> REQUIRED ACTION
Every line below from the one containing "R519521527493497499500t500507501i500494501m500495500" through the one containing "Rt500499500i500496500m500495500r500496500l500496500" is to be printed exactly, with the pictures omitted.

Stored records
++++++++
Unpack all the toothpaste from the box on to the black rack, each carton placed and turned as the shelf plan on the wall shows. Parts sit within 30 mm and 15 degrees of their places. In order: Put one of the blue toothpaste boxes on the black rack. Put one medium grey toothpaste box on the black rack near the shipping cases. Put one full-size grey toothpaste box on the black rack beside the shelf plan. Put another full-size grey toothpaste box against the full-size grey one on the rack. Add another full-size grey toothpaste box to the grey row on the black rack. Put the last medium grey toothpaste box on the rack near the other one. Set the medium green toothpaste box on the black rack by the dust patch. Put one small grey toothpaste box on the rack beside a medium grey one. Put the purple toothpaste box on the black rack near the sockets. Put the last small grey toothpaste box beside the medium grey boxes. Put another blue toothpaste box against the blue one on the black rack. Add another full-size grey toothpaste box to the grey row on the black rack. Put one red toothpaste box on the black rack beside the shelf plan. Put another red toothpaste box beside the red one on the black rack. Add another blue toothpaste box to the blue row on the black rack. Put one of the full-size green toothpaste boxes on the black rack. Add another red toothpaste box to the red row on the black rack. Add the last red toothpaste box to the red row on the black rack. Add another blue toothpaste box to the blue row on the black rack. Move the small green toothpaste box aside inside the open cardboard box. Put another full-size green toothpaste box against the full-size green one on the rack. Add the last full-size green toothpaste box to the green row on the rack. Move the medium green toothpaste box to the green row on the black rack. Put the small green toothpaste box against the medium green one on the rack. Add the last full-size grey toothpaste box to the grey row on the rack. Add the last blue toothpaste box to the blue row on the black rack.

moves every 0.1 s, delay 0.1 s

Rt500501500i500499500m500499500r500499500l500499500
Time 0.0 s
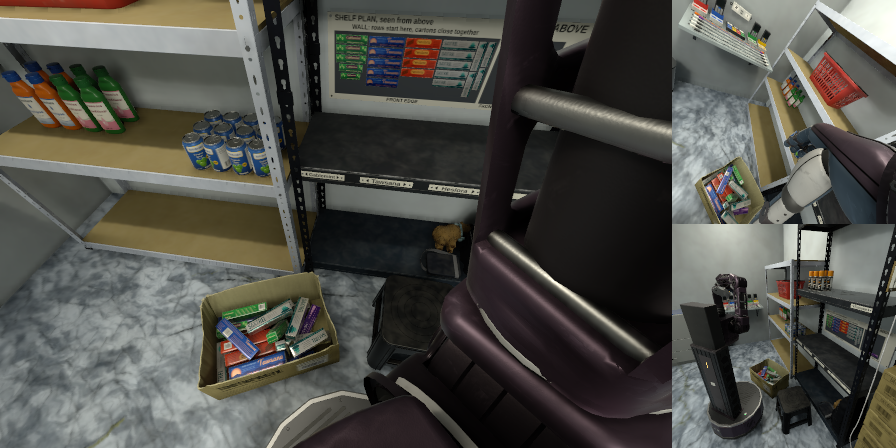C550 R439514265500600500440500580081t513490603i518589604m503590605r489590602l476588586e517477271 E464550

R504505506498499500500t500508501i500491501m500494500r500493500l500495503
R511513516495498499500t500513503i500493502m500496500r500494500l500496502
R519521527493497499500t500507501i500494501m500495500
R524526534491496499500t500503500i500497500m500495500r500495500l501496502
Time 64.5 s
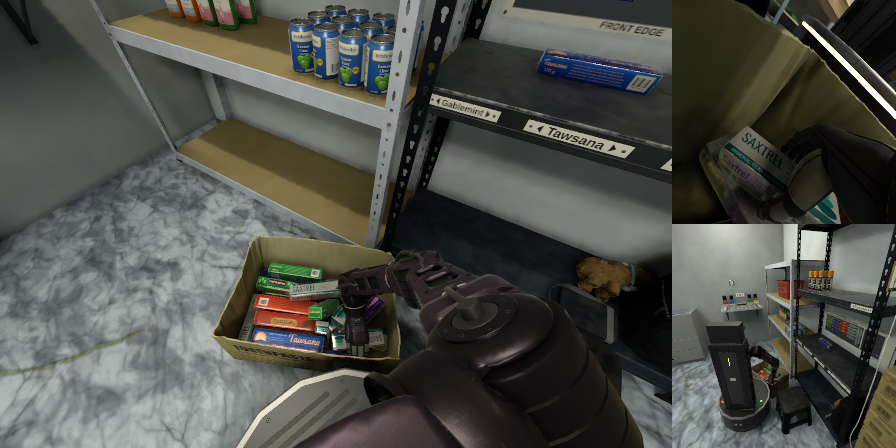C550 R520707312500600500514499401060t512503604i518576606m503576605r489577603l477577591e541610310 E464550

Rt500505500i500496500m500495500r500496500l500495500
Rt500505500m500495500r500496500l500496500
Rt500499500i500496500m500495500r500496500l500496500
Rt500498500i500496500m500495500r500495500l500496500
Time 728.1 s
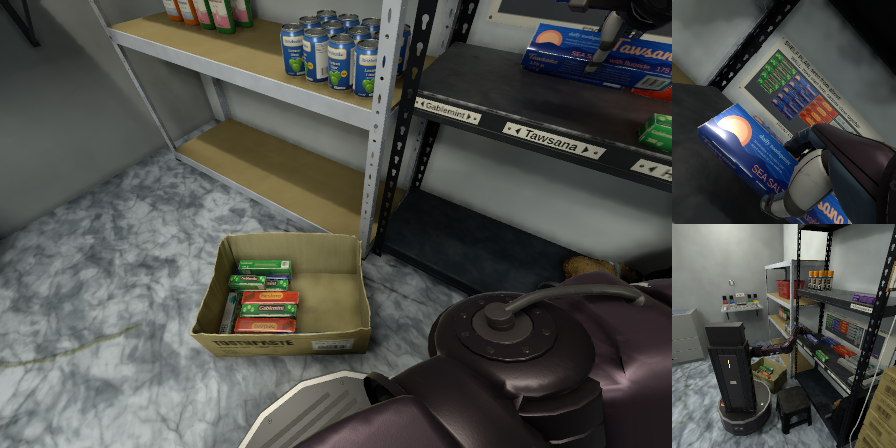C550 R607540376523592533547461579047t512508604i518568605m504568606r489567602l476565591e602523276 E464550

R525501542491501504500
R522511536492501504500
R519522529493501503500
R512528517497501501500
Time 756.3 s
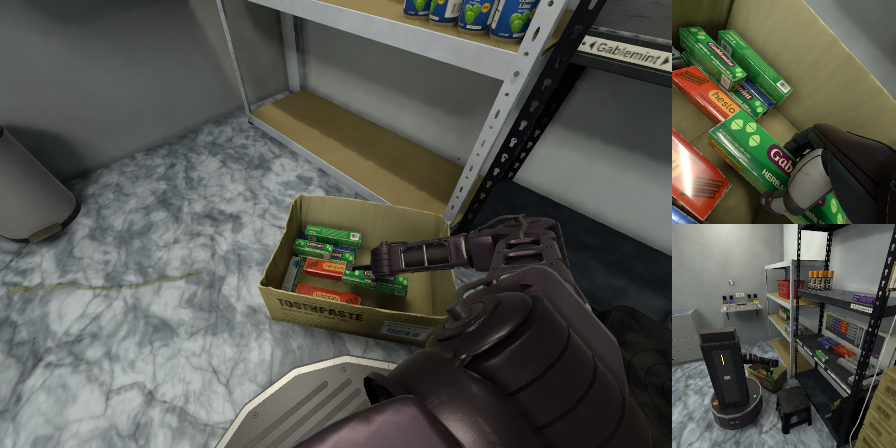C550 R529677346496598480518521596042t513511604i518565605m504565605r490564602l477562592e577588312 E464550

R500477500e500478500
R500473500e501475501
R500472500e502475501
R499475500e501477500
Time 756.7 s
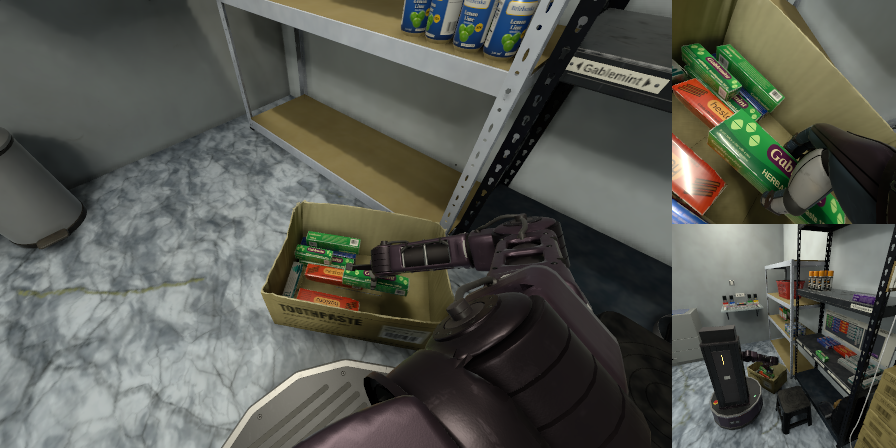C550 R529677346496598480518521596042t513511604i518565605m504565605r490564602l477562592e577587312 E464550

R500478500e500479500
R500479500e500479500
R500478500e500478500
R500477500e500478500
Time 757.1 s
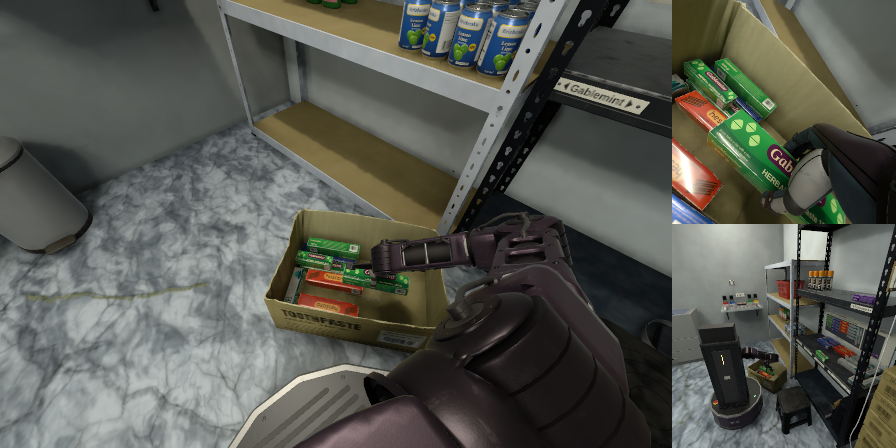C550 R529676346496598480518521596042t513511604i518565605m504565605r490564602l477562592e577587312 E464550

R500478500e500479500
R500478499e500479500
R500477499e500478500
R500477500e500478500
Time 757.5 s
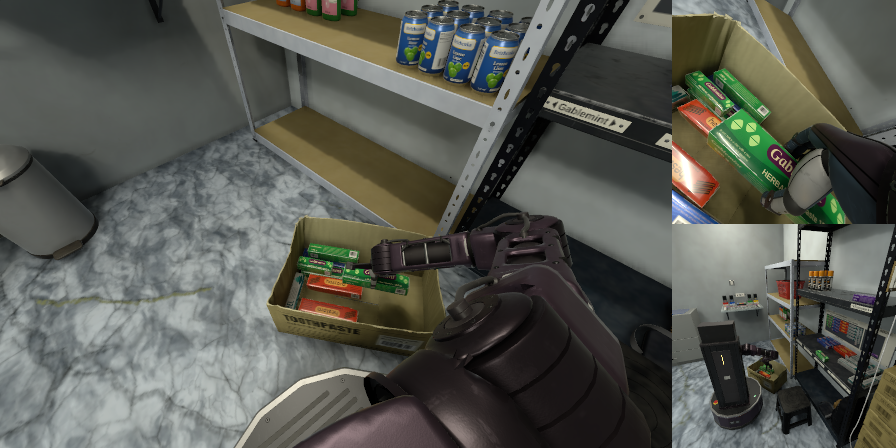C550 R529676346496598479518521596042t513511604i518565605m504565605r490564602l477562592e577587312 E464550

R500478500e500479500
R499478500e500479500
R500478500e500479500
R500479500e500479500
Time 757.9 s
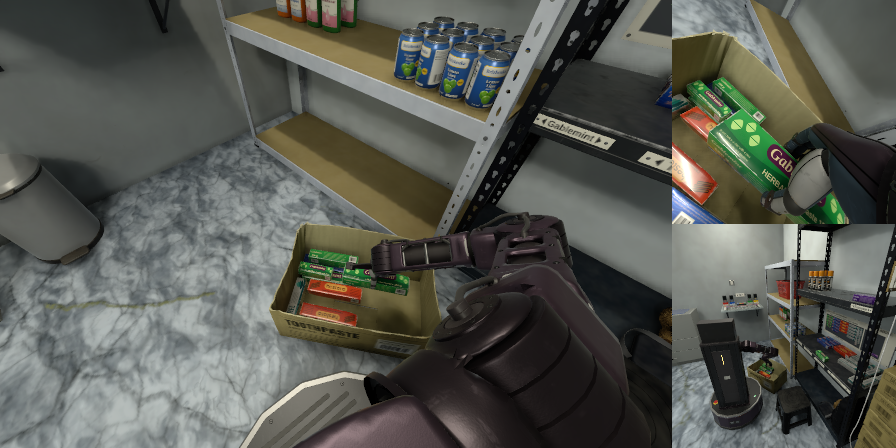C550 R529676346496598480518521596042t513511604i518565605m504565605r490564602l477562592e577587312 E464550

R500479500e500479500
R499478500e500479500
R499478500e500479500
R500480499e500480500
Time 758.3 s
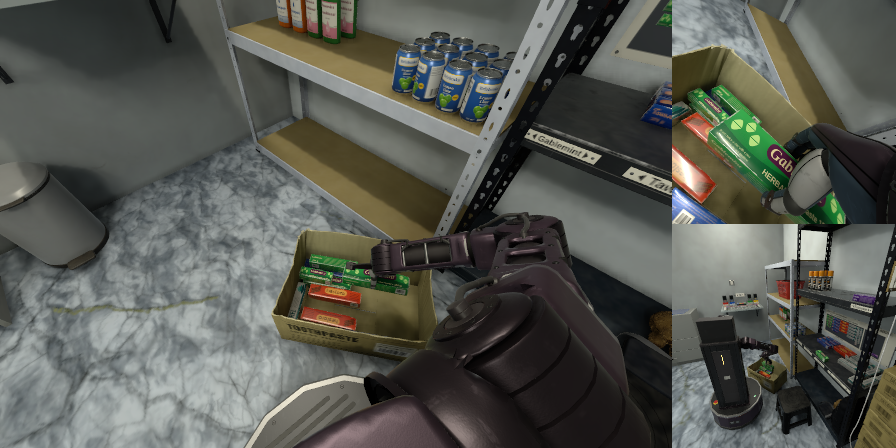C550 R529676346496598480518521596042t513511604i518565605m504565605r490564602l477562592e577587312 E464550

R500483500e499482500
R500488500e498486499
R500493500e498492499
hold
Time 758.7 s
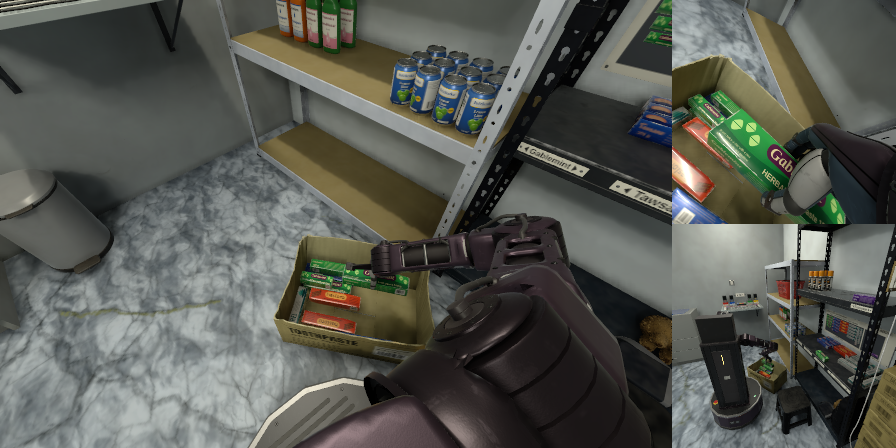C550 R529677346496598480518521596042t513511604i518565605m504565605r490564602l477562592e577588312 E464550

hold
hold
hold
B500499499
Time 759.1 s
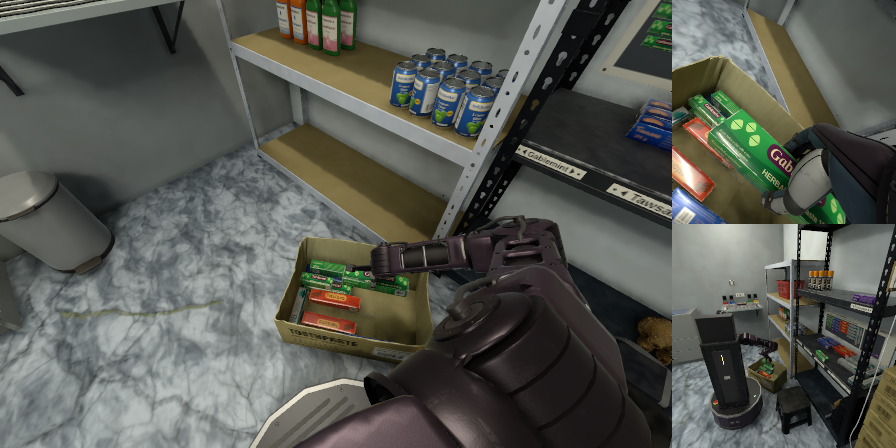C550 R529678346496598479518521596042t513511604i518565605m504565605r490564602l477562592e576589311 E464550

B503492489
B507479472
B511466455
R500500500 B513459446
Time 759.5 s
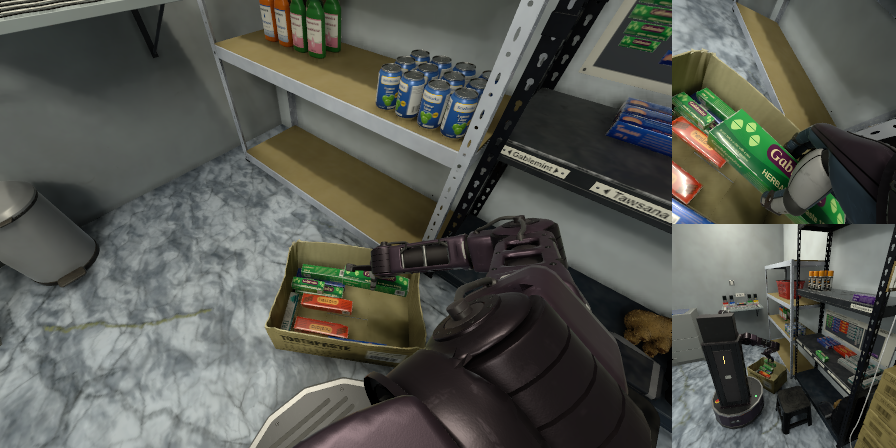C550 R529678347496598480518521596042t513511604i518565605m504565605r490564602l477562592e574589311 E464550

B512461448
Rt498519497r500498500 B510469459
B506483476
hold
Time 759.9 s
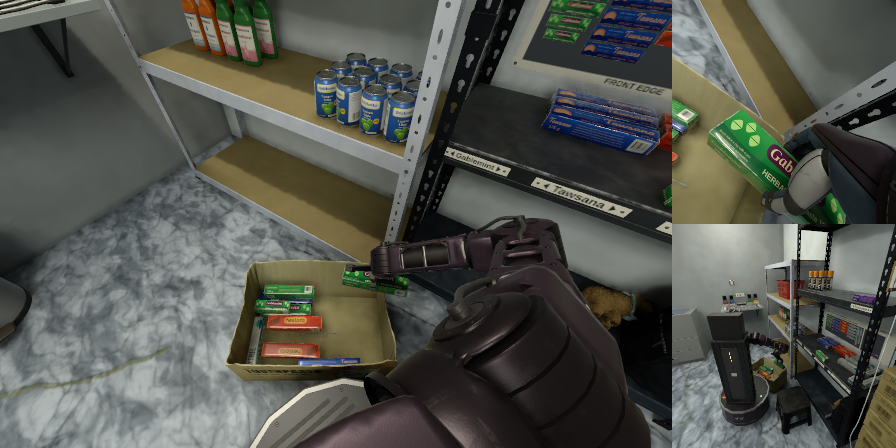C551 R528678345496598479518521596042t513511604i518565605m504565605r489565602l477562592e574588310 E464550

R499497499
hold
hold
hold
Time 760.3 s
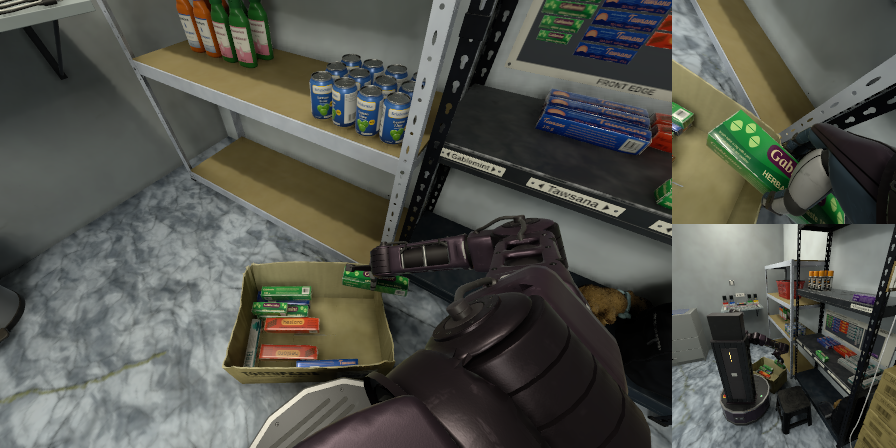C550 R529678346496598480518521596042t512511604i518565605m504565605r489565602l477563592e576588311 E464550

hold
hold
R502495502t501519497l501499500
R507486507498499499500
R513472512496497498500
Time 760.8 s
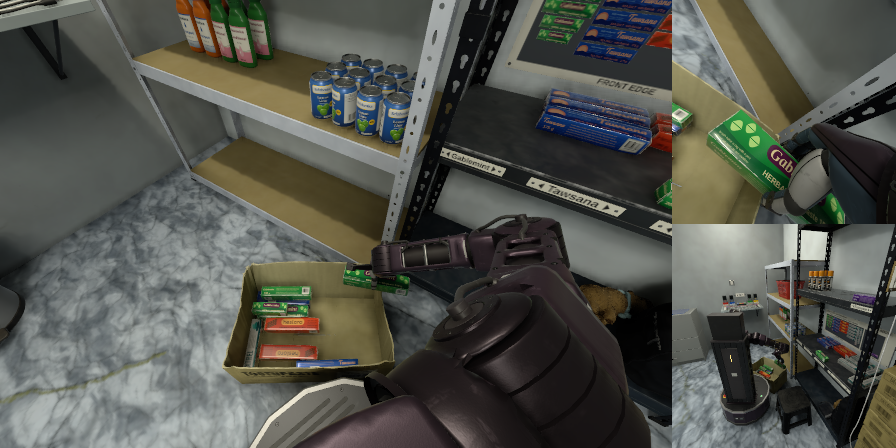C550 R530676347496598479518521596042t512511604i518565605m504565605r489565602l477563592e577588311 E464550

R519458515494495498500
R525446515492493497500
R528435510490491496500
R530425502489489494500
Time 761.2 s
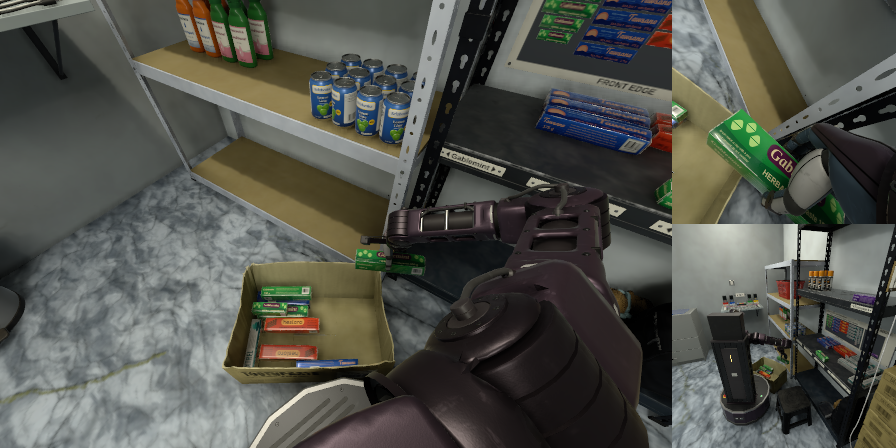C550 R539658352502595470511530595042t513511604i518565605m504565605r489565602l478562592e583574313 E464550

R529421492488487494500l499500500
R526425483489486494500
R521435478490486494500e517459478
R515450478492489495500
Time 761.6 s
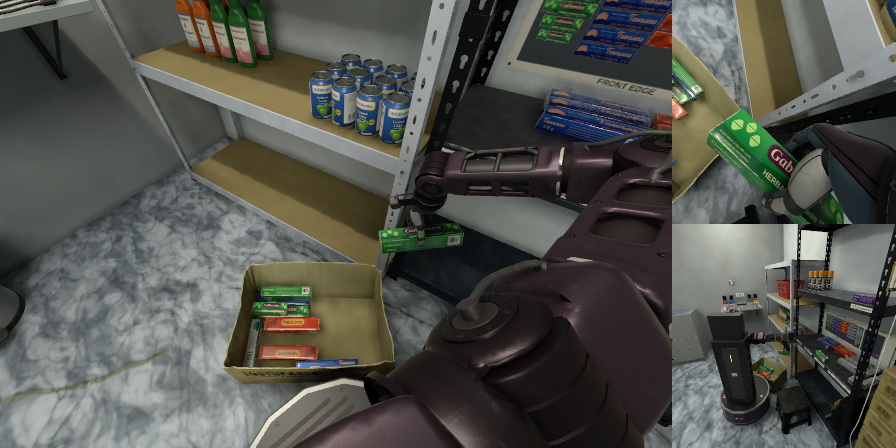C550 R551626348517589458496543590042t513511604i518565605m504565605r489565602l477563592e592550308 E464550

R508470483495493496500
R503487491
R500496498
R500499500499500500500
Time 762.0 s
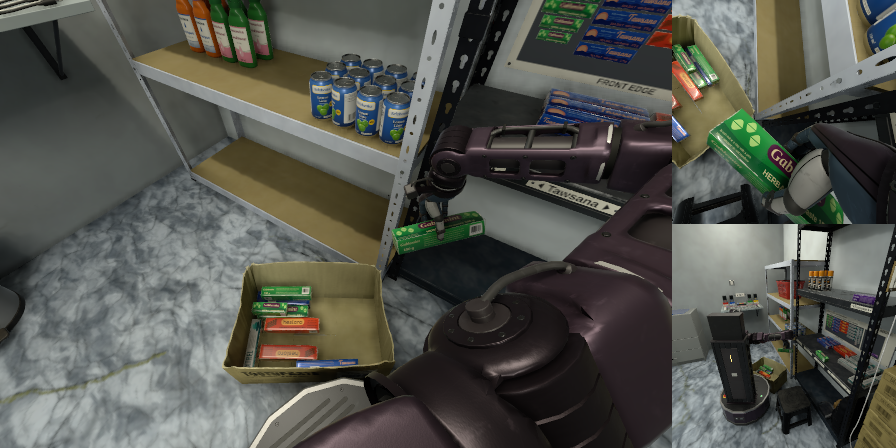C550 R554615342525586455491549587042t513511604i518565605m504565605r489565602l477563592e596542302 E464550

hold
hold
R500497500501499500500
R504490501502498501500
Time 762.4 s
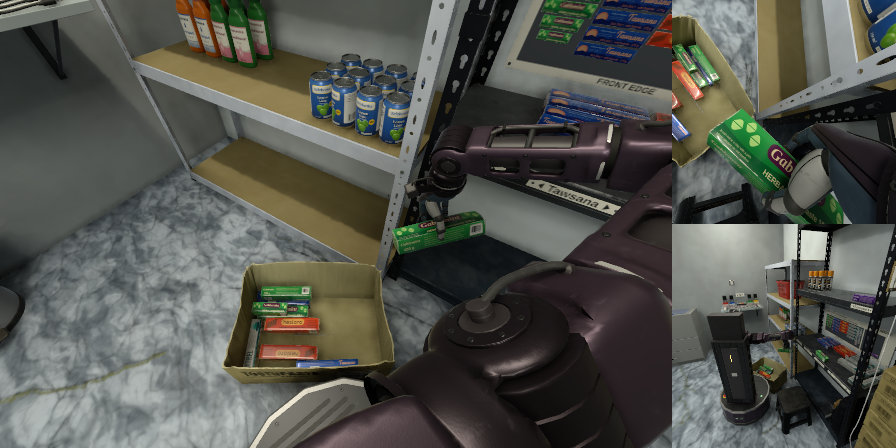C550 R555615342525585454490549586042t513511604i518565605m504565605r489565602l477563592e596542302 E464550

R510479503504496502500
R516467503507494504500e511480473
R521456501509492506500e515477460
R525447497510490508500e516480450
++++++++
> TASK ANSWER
R519521527493497499500t500507501i500494501m500495500
R524526534491496499500t500503500i500497500m500495500r500495500l501496502
Time 64.5 s
C550 R520707312500600500514499401060t512503604i518576606m503576605r489577603l477577591e541610310 E464550

Rt500505500i500496500m500495500r500496500l500495500
Rt500505500m500495500r500496500l500496500
Rt500499500i500496500m500495500r500496500l500496500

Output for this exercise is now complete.